I can see your point, but forgery-free-day has not been scheduled yet ;)

This does not mean that new attack vectors won't be discovered -- such
as an attack against SPF (perhaps indirectly).  If that happens,
hopefully the value of anti-forgery will have already been seen, and if
it is difficult, if not impossible, to close that new attack vector,
then SPF will be replaced with some other anti-forgery method.  We have
not gone back to gopher just because web pages have increased our
bandwidth costs and required our servers to be beefier.

Yes, but we did make often used HTML cheap (A anchors, <B>, <U>, etc.) and the more exotic stuff expensive (<SCRIPT> <TABLE>). Anyway, the graphical display is seen as value worth having, but while SPF in itself adds some value, allowing more DNS expense than necessary does not add any incremental value).

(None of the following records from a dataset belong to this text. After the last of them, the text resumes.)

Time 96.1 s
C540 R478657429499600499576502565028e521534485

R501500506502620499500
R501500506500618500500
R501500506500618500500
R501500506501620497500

I am perfectly fine with a solution like RMX because I find much of the
SPF syntax to be sugary.

The syntactic sugar makes the SPF publisher's job simple at the expense
of SPF evaluators being more complex.  All these dire predictions of
SPF's failure make it seem like weaknesses were purposely built into the
system, and now we're running out of fingers to stick in the dam.  I am
not convinced that anything useful can be done to tip the scales in the
other direction (make the evaluation simpler) without losing the
syntactic sugar that helped put SPF ahead of other the proposals that
were/are on the table.  How much of SPF's success-so-far is because
anyone can add their records with less than 15 minutes worth of work (if
those records are correct or not is another issue) -- it's this
simplicity that has gotten SPF the mindshare it has.

Perhaps hobbyists see it as a 15-minute solution, but companies pay fortunes for spam detection software and IT staff to maintain it, and they are more willing to spend more time in return for a guarantee of authentic email (and the victims of phishing are the first who look at it more seriously than 15 minutes).

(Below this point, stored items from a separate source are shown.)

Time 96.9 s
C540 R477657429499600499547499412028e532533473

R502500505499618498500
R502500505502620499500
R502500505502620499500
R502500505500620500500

SPF is more valuable to some than others, and I think there are plenty who would spend more than 15 minutes if SPF were more robust, efficient and less-prone to the next big DDOS.


I think there's a lot of concentration on making everyone happy, and not
enough concentration on the actual problem of reducing forgery.

I think we are all agreeing that SPF is at least partially the solution to forgery, so we're concentrating on making it work in the most reliable way possible.


Unfortunately, we're here now, so we kind of have to live with what's
been provided. SPF is really starting to look like a dog's breakfast. It does everything if you use it, and yet if you use it, it does
nothing, or sometimes, even worse than nothing.

I agree it started to look like dog's breakfast when all the Microsoft BS politics and fear-mungering was going on. I'm not happy to see that this elected "Council" appears so uninterested in SPF, but perhaps my perception is wrong.

I think that while we made some good progress, and uncovered some weaknesses, and found some solutions, the most remarkable thing is the level of involvement and apparent desire to make SPF work.

If we didn't believe in SPF, we wouldn't be here, still talking.

So cheer up! We will fix this email problem, and I believe SPF will be part of the fix.

Radu.